I spent the next few minutes trying not to talk to Kurt, who seemed equally eager not to talk to me. I was in no condition to trade barbs with him anyway, feeling heavy of tongue and slow of mind. I was fairly certain he’d say that that was normal.
The doors to the medical unit slid open a few minutes later with a gentle whoosh. Ariadne came in first, her usual gray suit with skirt combo not doing any wonders for her pale complexion. Her red hair was light, and this time bundled over her shoulder in a ponytail, out of the way, an afterthought. I understood that, not liking to spend much time on my hair either, but I always thought she might be taking it to an extreme. She wore no makeup; or at least so little as to be unnoticeable, which meant her faded lips blended with her cheeks, and her eyelashes didn’t stand out at all.

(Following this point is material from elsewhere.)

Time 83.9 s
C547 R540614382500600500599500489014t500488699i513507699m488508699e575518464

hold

Old Man Winter followed her, his nearly seven-foot tall frame barely fitting through the door. He didn’t even pretend to duck, and instead acted as though the top of the door frame would move out of the way for him. I couldn’t be sure, as I was much closer to the ground and looking up, but I suspected he only missed bumping the top of his head by centimeters.

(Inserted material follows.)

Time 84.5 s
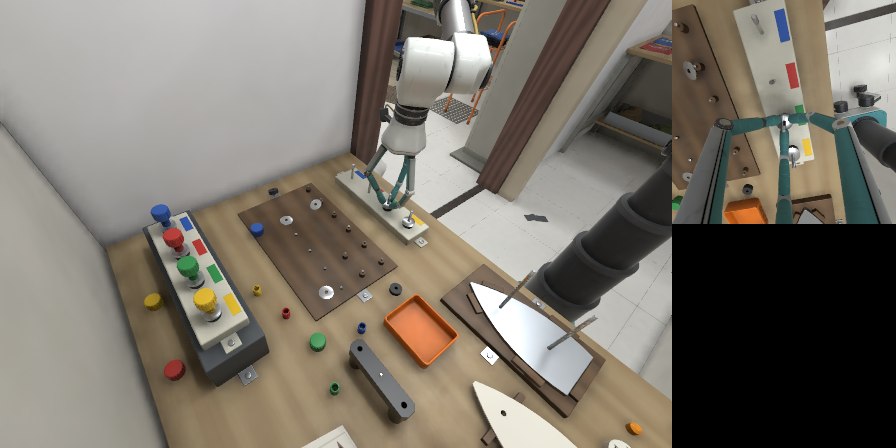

“Ariadne,” I said as she approached. “You aren’t in Kansas anymore.” I looked down at her feet. “And no ruby slippers, though that’s hardly a surprise.”
“How are you feeling?” Ariadne said as she came to a stop by my bedside. “Are you competent to answer a few questions?”
“You maybe ought to ask the doctor about that,” I said, “because I’m on a couple drugs at present, and they’re making the whoosh go room.”
She looked to Old Man Winter, as though seeking some form of confirmation from him. She did this frequently, but I rarely noticed him do anything that would indicate that he was responding to her. She turned back to me. “We need to know what happened.”
“Pretty simple,” I said. “We made good our escape from the Omega facility, and about an hour from home they took out our car with an RPG,” I said. “You should consider equipping your cars with more weapons. If we’d had a few guns we might have made a better showing of it.”
“It was a rental,” Ariadne said. “Hannegan and Davis picked it up in Detroit and drove it all the way to their rendezvous with you.”
“I bet the bill for that one Hertz,” I said, clearly off-kilter if I was venturing into the land of puns.